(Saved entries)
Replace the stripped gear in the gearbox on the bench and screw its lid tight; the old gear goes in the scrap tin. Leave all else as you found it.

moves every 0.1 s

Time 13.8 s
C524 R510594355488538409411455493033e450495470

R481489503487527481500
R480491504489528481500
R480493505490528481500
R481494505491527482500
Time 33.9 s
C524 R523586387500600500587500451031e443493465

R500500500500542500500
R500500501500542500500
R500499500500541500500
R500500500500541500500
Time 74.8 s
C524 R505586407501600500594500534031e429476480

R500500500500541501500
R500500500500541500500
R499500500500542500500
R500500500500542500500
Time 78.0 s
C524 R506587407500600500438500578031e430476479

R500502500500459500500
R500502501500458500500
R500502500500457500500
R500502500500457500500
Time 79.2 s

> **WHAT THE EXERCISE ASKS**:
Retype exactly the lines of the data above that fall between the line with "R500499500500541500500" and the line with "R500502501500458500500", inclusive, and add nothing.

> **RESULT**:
R500499500500541500500
R500500500500541500500
Time 74.8 s
C524 R505586407501600500594500534031e429476480

R500500500500541501500
R500500500500541500500
R499500500500542500500
R500500500500542500500
Time 78.0 s
C524 R506587407500600500438500578031e430476479

R500502500500459500500
R500502501500458500500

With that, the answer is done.